Однако это так, a propos…

Заславский писал фельетоны (иногда смешные) и памфлеты, очерки и передовые статьи, печатался не только в «Правде», но и в других газетах и журналах, в том числе в «Крокодиле». Был и литературным критиком, автором публикаций о Салтыкове-Щедрине, Ильфе и Петрове, Кольцове. Диапазон его писаний, как видите, был велик. По моей просьбе, уже слепой, Давид Осипович написал предисловие к переведенному мной роману Леонгарда Франка «Матильда», вышедшему в «Гослите».

Теперь я с некоторым удивлением вспоминаю, что журналисты в Советском Союзе и в ленинскую эпоху, и даже в сталинскую были замечательные, во всяком случае высоко квалифицированные — за исключением, пожалуй, восьми лет между концом Отечественной войны в 1945-м и смертью тирана в 1953 году…

Но и на фоне этих высоко квалифицированных журналистов Заславский выделялся своим профессионализмом и безотказностью, что ли…

Однако вернусь к собственным впечатлениям о старике «Давидосе».

Случилось так, что знакомство с Заславским после встречи в Москве, на Арбате, продолжалось.

Уже в первые годы оттепели люди как-то пришли в себя и начали обустраивать жизнь, в том числе обзаводиться дачами. Квартиры, даже кооперативные, в нашем тогдашнем понимании принадлежали государству, а дачи были частной собственностью.

Кроме того, многие горожане стремились проводить выходные на свежем воздухе — хотя тогда, по-моему, и в Москве он был.
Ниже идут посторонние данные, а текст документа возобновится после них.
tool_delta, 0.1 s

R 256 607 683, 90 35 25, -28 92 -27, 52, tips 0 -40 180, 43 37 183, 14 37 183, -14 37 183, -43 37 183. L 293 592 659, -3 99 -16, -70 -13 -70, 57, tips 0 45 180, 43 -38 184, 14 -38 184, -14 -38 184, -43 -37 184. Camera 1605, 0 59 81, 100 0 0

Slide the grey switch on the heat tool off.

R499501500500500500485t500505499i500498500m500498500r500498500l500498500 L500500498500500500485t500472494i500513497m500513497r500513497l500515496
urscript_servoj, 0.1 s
У Сергеевой и ее сестры Ирины была в Кратове большая, доставшаяся им от отца зимняя дача — но без водопровода, канализации и с печным отоплением. Да и весь поселок, где находилась эта дача, был плохо приспособлен к тому, чтобы жить в нем зимой: снег там не чистили, за дорогой не следили. И Наталья Сергеевна, пользуясь своим положением главного редактора, сняла дачку в одном из поселков газеты «Правда».

А газета «Правда» в то время была богатейшим собственником, имела и свой комплекс домов в Москве, и свои лечебницы, и свои санатории, и свои дачи в разных местах Подмосковья.
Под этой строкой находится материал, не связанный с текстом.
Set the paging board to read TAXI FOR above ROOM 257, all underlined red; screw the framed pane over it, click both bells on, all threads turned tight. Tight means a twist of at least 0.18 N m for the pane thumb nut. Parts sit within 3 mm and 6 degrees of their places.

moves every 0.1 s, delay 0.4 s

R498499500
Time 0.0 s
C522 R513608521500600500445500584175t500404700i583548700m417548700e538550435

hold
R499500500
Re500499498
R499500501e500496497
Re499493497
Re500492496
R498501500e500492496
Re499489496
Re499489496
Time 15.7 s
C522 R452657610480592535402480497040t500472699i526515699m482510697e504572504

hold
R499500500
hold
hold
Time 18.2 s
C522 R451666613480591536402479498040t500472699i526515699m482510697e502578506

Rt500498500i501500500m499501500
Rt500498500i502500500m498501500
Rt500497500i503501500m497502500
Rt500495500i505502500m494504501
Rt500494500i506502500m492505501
В одном из таких дачных поселений Н.С. и получила трехкомнатный финский домик со всеми удобствами, а главное — отапливаемый.

Рядом с этим домиком был точно такой же домик Заславских, где те жили зимой. На лето, как я потом узнала, Заславский снимал дачу на Николиной горе, у художника Яр-Кравченко. Кстати, там я тоже побывала у него на каком-то празднестве.
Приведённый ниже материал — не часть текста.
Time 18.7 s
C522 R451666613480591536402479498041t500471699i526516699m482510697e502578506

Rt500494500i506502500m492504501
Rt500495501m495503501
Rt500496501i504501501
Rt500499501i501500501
Но пока мы еще в правдинском поселке у Сергеевой. Приезжая туда вместе с обеими сестрами на субботы и воскресенья, мы с мужем тесно общаемся с сергеевскими соседями Заславскими…

Как сейчас вижу «Давидоса» на дорожке рядом с домиком Н. С.

Это высокий, отнюдь не сгорбленный, старый господин в шубе, теплой шапке и с толстой палкой в руке. Я его сразу окликаю. Он улыбается, машет палкой, говорит:

— А я-то думал, что вы еще завтракаете, шел вас поторопить. Юля уже собирается к вам готовить вместе с Ириной обед для всех нас…

Зимой темнеет рано. И естественно, что в долгие вечера мы собираемся то на даче у сестер Сергеевых, то в домике у Заславских, беседуем. Но при этом никаких оттепельных разговоров не ведем, советскую власть не ругаем, тщательно обходим все острые углы, в частности травлю Давида Заславского, о которой «Давидос», разумеется, знает. И это меня поражало.

Впрочем, меня многое поражало в старике Заславском.

Ну, во-первых, я поражалась тому, что Заславский никогда не сетовал ни на свою старость, ни на слепоту, ни на другие недуги, которые в 80 лет у него наверняка были. Ни разу я не слышала его монологов на тему болезней, врачей, лекарств. А вот мой добрейший папа, к примеру, очень часто жаловался на старость и на хвори, сопутствующие старости. Без конца жалуюсь и я, старуха.